Le ATTIVITÀ in programma sono:
- Corsi sulla comunicazione e la sua importanza.
- Bollettini periodici che diano voce alla gioventù palestinese all’interno del campo.
- Pubblicare “Bustrat” che denunci la situazione della gioventù palestinese.
- Fondazione un atelier per incoraggiare l’arte palestinese e la sua diffusione nel mondo.
- Permettere la reciproca conoscenza tra i giovani palestinesi del campo e quelli della regione e del mondo.
- Stabilire un dialogo permanente tra i giovani palestinesi e la gioventù della regione e del resto del mondo.
- Avviare importanti attività di comunicazione on-line attraverso internet.
- Far si che i giovani palestinesi abbiano maggiori opportunità nel campo dello sviluppo sociale, culturale e scientifico.
- Organizzare forum, conferenze e incontri tra i giovani del campo e quelli di altri paesi.
- Organizzare campi di lavoro per volontari che riuniscano giovani provenienti da diversi paesi.
I RISULTATI PREVISTI sono:
- Rafforzare i legami tra i giovani palestinesi del campo di Ei nel-Hilweh con quelli della città di Sidone e della provincia.

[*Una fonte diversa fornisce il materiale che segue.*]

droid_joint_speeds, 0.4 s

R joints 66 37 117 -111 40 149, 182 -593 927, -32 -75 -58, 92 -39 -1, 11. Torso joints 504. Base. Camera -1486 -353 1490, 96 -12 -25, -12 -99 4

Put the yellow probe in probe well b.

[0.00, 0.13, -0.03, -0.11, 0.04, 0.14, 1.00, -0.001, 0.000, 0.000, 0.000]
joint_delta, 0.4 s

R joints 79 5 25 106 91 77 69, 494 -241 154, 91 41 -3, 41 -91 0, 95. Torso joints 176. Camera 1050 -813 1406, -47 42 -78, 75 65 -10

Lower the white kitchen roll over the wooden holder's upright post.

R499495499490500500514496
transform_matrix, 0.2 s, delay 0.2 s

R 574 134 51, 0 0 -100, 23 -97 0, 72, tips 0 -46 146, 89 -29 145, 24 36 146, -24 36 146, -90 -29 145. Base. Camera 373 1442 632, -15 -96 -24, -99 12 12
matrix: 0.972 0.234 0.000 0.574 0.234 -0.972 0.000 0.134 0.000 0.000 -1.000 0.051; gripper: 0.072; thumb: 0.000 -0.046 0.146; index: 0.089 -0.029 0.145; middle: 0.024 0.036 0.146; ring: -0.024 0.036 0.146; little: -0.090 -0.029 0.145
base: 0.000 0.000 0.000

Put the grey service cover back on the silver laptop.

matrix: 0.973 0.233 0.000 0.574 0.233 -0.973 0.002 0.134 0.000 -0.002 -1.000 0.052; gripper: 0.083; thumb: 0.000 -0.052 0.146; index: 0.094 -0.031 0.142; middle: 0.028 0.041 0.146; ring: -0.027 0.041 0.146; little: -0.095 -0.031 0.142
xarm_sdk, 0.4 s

- Consolidare i legami tra i i giovani palestinesi del campo e quelli degli altri continenti.
- Contribuire alla creazione di una coscienza globale riguardo alla sofferenza dei palestinesi.
- Promuovere e sviluppare meccanismo di solidarietà con il popolo palestinese.
- Creazione di un gruppo di pressione che lavori per i diritti nazionali dei palestinesi collegando la gioventù palestinese con l’opinione pubblica mondiale.
- Formare una rete di solidarietà degli amici del popolo palestinese dei campi profughi.
- Costruire una associazione tra i giovani palestinesi e quelli arabi, europei e degli altri continenti.
- Dare alla gioventù mondiale un’immagine veritiera dei giovani palestinesi per contribuire a rovesciare quella fornita dalla cattiva propaganda.
- Creare spazi di lavoro che offrano prospettive di sviluppo della lotta palestinese.
Infine le NECESSITÀ per attuare queste proposte sono:
- Prendere in affatto un locale che serva come centro per portare avanti e organizzare queste attività.
- Fornire questo Centro di materiali adeguati: sedie, tavoli, telefoni, computer, ecc.
- Allestire un sito web dal titolo "Palestinesi sul confine".
- Assicurare tutti gli organismi che vogliono associarsi per realizzare questo progetto che il nostro impegno sarà serio e a lungo termine.